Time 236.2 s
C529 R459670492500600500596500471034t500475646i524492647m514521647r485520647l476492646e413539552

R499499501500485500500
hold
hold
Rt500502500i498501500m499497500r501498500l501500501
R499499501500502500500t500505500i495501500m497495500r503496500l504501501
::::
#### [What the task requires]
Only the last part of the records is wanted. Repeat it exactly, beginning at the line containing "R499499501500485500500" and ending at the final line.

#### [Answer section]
R499499501500485500500
hold
hold
Rt500502500i498501500m499497500r501498500l501500501
R499499501500502500500t500505500i495501500m497495500r503496500l504501501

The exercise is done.